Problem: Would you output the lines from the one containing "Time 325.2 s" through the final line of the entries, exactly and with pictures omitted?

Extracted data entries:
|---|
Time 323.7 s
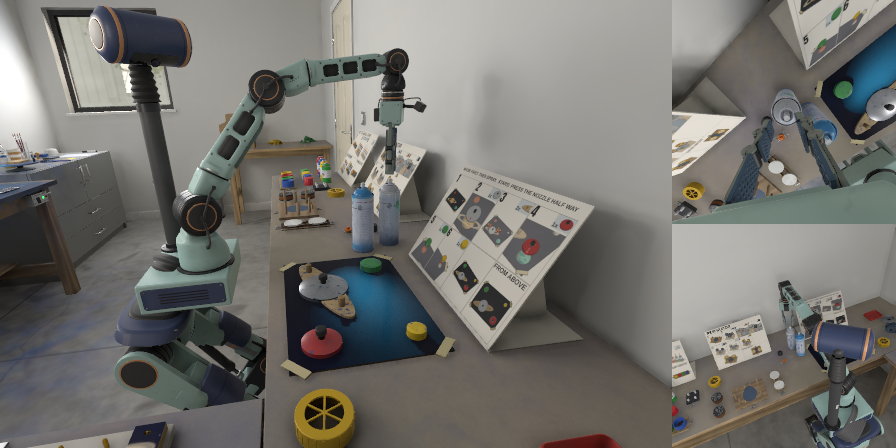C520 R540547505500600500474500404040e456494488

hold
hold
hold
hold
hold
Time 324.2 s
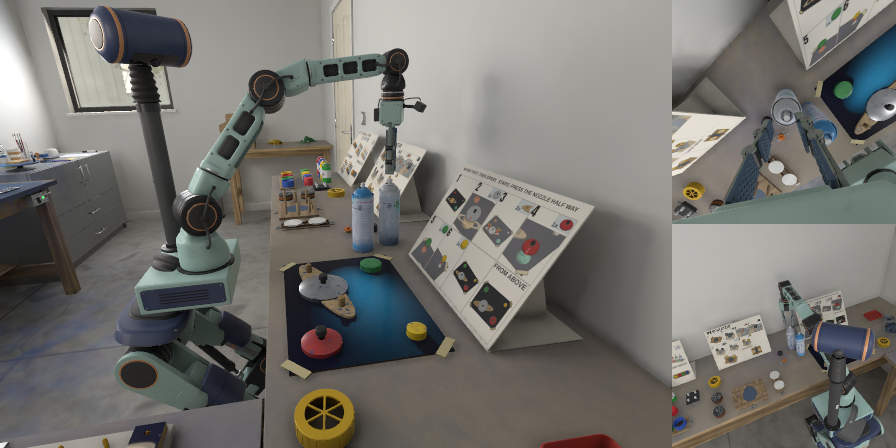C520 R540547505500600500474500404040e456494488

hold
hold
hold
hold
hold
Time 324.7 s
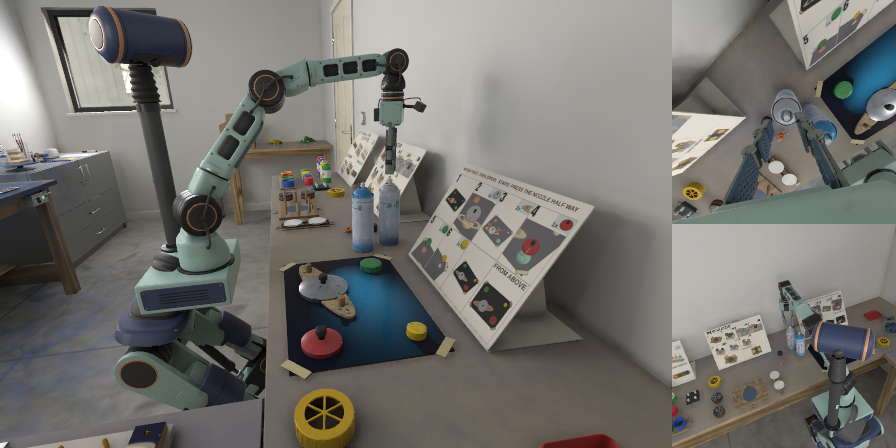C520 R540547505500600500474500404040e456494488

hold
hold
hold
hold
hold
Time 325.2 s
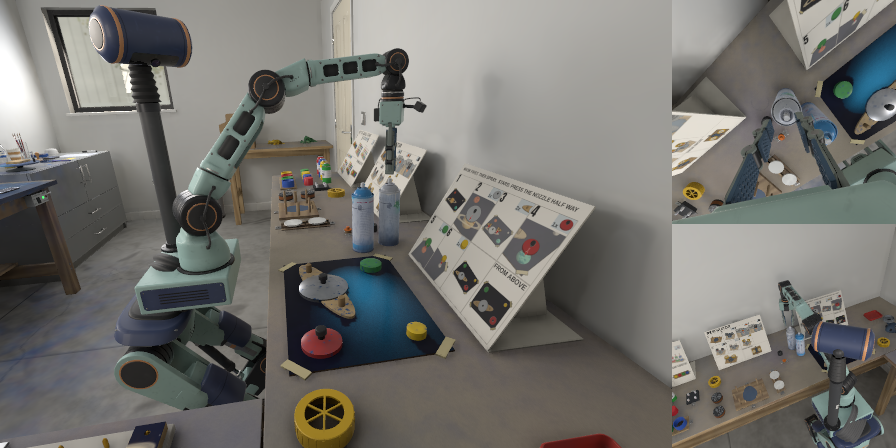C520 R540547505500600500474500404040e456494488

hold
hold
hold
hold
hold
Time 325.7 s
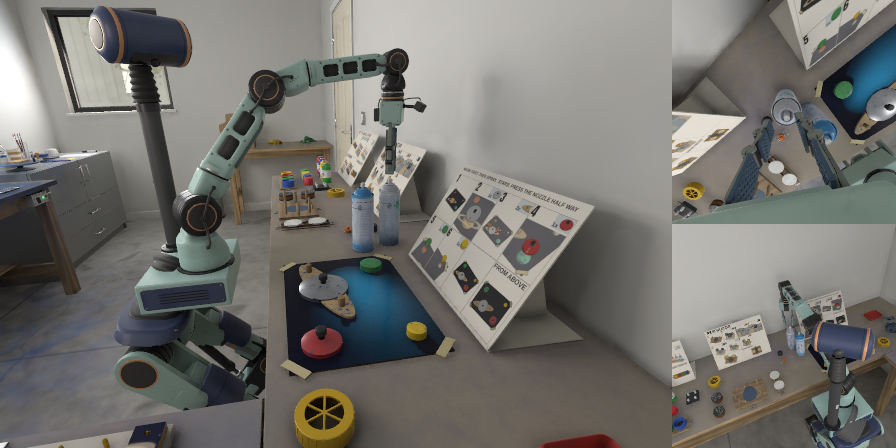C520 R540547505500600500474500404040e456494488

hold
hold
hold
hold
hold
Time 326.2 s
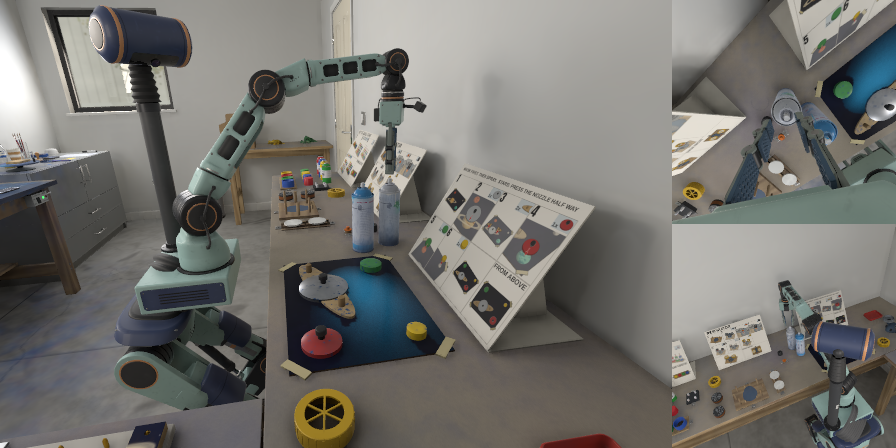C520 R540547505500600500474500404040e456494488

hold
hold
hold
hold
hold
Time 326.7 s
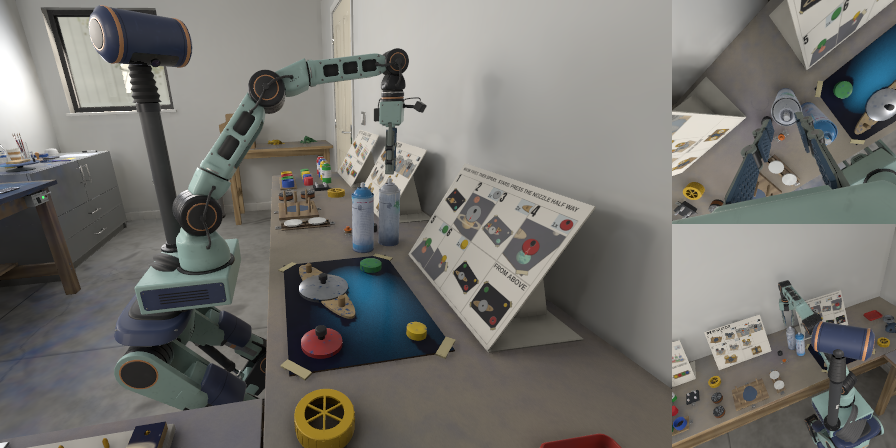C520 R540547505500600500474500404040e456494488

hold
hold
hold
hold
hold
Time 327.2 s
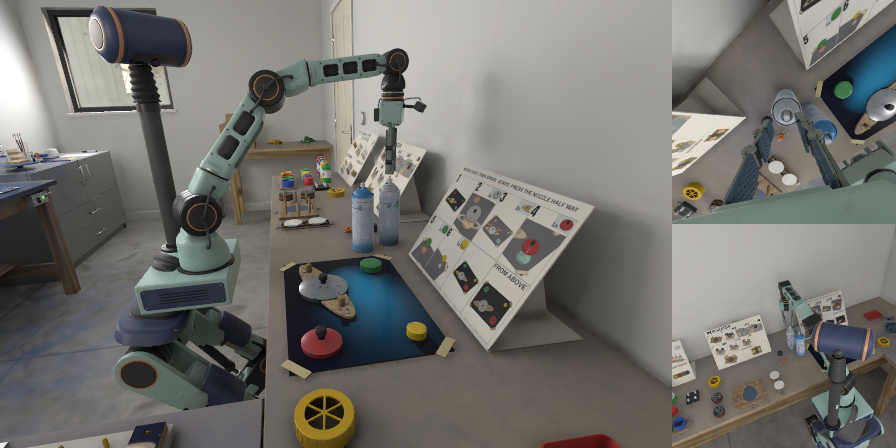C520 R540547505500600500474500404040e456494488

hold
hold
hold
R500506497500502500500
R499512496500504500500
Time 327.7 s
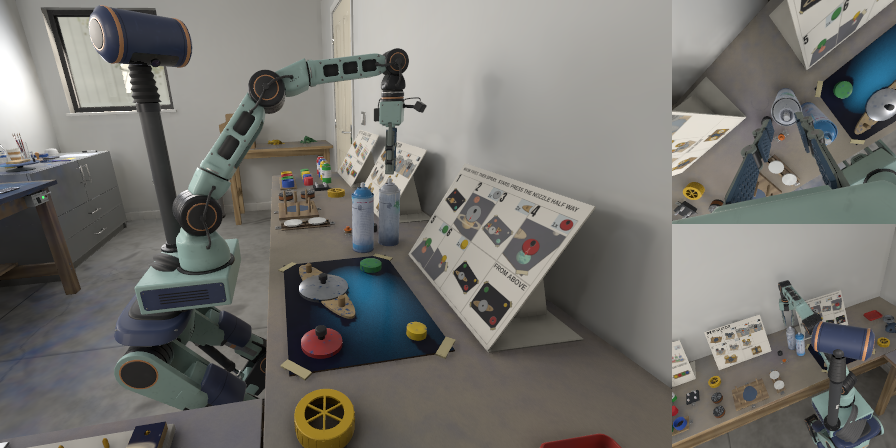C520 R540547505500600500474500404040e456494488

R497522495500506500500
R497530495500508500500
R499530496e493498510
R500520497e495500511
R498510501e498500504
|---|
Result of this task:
Time 325.2 s
C520 R540547505500600500474500404040e456494488

hold
hold
hold
hold
hold
Time 325.7 s
C520 R540547505500600500474500404040e456494488

hold
hold
hold
hold
hold
Time 326.2 s
C520 R540547505500600500474500404040e456494488

hold
hold
hold
hold
hold
Time 326.7 s
C520 R540547505500600500474500404040e456494488

hold
hold
hold
hold
hold
Time 327.2 s
C520 R540547505500600500474500404040e456494488

hold
hold
hold
R500506497500502500500
R499512496500504500500
Time 327.7 s
C520 R540547505500600500474500404040e456494488

R497522495500506500500
R497530495500508500500
R499530496e493498510
R500520497e495500511
R498510501e498500504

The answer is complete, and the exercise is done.